First of all, if you are reading this .... YOU ARE AWESOME! Thank you for considering contributing to this project!! 🎉🎉
If you have not already checked our roadmap, it should give you and idea on our short and long term vision for the project.
COB's home base is its github page, all of the "official" development will always ultimately make its way back to github. We follow a Fork/PR developement cycle for bug fixes, code changes, and new features.
If you are new to using GitHub or want a refresher, follow this example basic workflow which will add your name to the contributors.md list!
Note: this exercise is just a toy example, GitHub stats are used to officially track contributorship.
- Fork the main github repo
- Clone your github fork onto your computer
Navigate to your forked version of the repo and copy to URL to clone a local repo. Copy the code below into your terminal to get the code onto your computer.
Note: make sure to update the commands to point to your own github page.
# Lines starting with '#' are comments!
# The $ sign indicates a shell (bash) command
# e.g.
$ whoami
Clone the COB repo into your current directory. This can be wherever is convenient for you on your computer.
# Make sure its YOUR USERNAME!
$ git clone [email protected]:schae234/cob.git
Cloning into 'cob'...
remote: Enumerating objects: 131, done.
remote: Counting objects: 100% (131/131), done.
remote: Compressing objects: 100% (86/86), done.
remote: Total 2816 (delta 62), reused 93 (delta 40), pack-reused 2685
Receiving objects: 100% (2816/2816), 57.26 MiB | 7.81 MiB/s, done.
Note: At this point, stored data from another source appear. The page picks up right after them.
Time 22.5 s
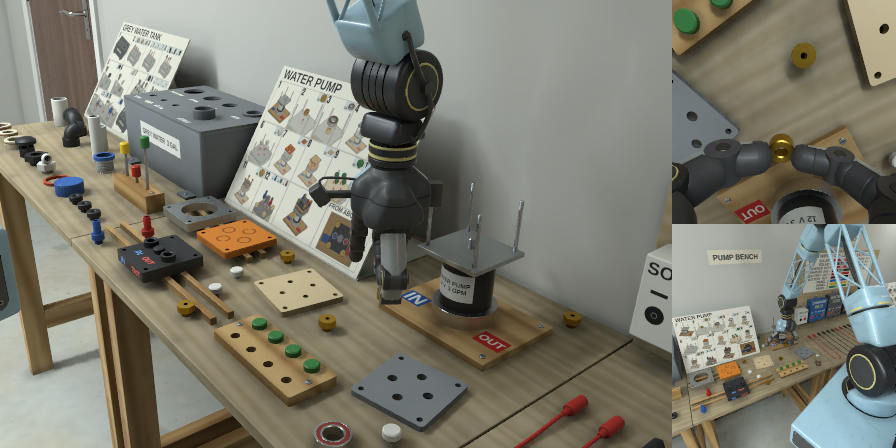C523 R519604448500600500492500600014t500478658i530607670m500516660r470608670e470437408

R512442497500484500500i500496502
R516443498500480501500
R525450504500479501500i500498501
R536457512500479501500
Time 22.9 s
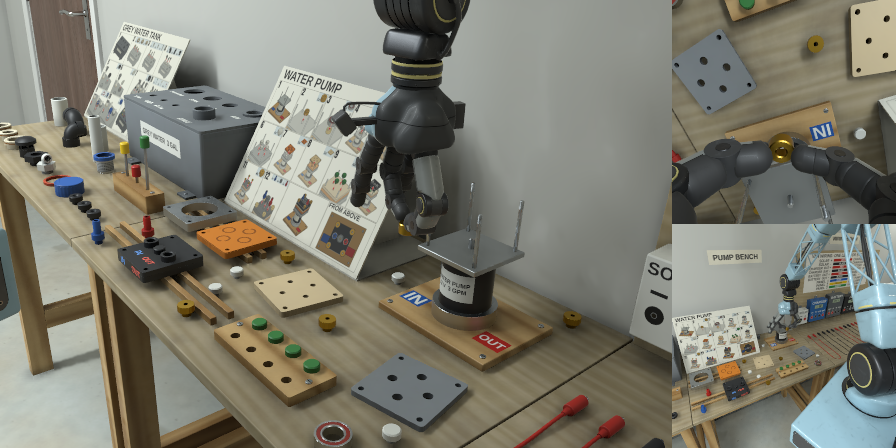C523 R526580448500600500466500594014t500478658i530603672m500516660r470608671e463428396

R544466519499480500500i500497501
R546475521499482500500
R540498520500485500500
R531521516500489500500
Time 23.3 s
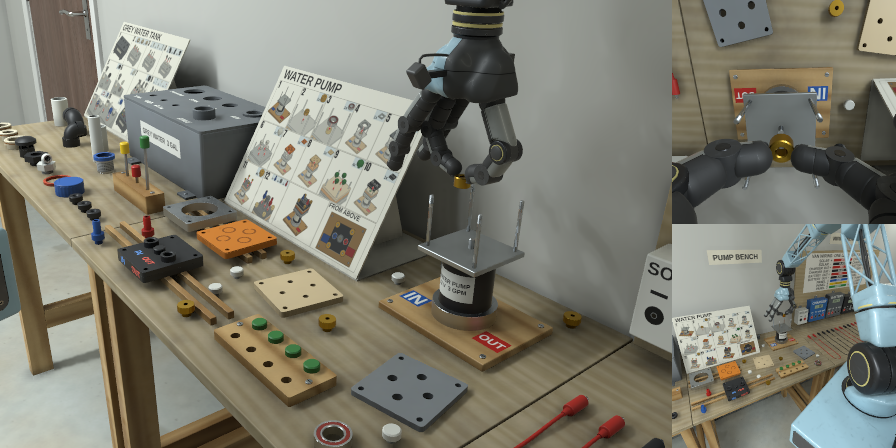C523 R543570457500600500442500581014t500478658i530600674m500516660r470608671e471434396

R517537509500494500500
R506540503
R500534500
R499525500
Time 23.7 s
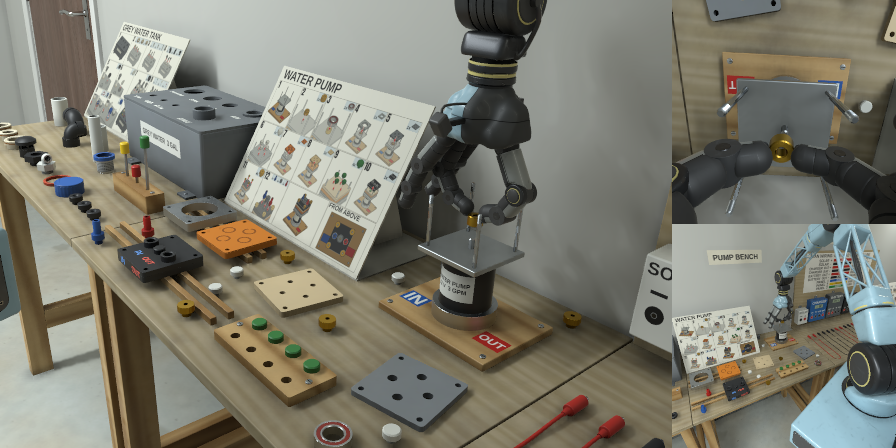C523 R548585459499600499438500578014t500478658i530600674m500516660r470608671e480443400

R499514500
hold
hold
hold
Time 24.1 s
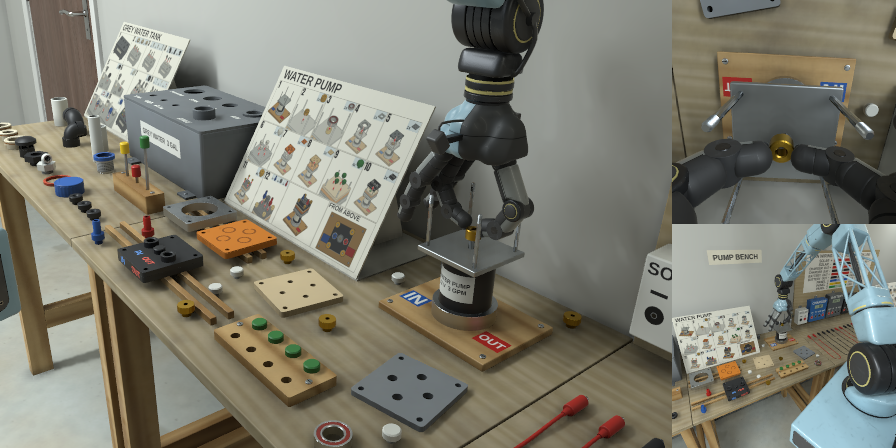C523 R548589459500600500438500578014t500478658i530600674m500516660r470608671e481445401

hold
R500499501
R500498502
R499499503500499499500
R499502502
Resolving deltas: 100% (1170/1170), done.
$ cd cob
$ ls
cob Contributors.md example-camoco.conf MANIFEST.in setup.py
CODE_OF_CONDUCT.md Dockerfile example-cob.conf README.md
CONTRIBUTING.md docs LICENSE.md requirements.txt
- Commit and update changes to your local version
# Add YOUR NAME! to the contributors file
$ echo "<YOUR NAME>" >> Contributors.md
# stage the changed file with git add
$ git add Contributors.md
# Commit your changes! The -m flag is a commit message that summarized changes
$ git commit -m "Rob added his name"
[master e95e939] Rob added his name
1 file changed, 1 insertion(+), 1 deletion(-)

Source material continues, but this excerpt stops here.